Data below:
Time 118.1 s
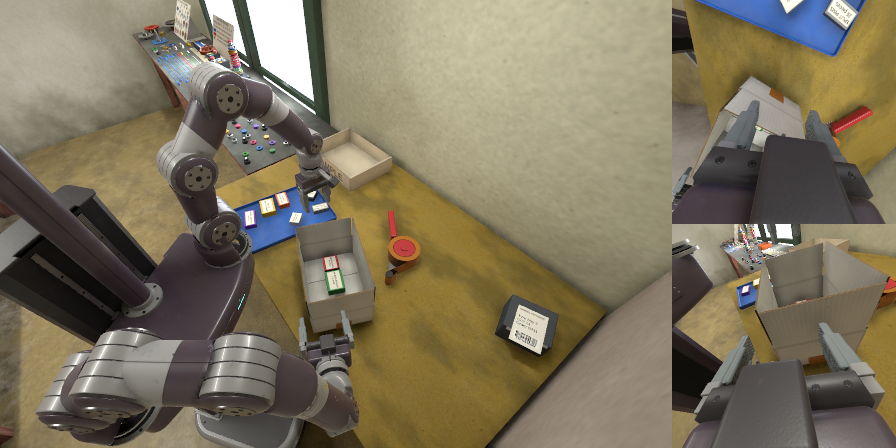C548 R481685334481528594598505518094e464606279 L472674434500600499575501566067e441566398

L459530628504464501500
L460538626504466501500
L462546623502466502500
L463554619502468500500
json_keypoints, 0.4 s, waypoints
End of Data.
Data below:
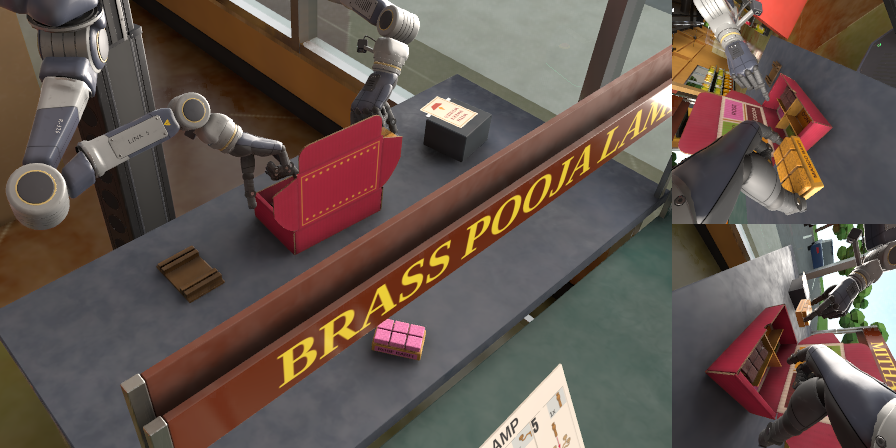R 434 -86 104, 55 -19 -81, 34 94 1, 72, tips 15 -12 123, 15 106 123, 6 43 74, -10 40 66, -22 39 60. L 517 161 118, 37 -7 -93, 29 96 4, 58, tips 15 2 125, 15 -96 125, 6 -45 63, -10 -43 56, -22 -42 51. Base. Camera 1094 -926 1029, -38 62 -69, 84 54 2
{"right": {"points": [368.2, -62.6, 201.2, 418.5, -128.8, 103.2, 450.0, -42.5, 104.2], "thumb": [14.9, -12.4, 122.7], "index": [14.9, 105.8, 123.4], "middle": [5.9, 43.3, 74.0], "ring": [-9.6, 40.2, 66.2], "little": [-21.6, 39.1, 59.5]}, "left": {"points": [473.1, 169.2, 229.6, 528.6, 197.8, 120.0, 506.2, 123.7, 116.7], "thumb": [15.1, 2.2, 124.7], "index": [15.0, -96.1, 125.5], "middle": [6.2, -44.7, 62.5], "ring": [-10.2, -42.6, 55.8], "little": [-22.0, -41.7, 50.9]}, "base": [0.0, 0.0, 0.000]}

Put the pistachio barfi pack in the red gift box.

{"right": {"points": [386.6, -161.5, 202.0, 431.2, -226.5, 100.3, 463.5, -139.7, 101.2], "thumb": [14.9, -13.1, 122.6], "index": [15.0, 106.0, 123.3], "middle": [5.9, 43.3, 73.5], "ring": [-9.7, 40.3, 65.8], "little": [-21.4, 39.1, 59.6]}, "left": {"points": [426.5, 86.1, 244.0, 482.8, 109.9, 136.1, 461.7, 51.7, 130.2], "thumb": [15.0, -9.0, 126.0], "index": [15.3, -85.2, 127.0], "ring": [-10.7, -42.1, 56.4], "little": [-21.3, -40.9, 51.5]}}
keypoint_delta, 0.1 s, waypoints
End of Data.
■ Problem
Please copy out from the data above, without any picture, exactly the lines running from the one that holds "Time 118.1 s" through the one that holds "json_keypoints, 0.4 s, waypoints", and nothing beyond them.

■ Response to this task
Time 118.1 s
C548 R481685334481528594598505518094e464606279 L472674434500600499575501566067e441566398

L459530628504464501500
L460538626504466501500
L462546623502466502500
L463554619502468500500
json_keypoints, 0.4 s, waypoints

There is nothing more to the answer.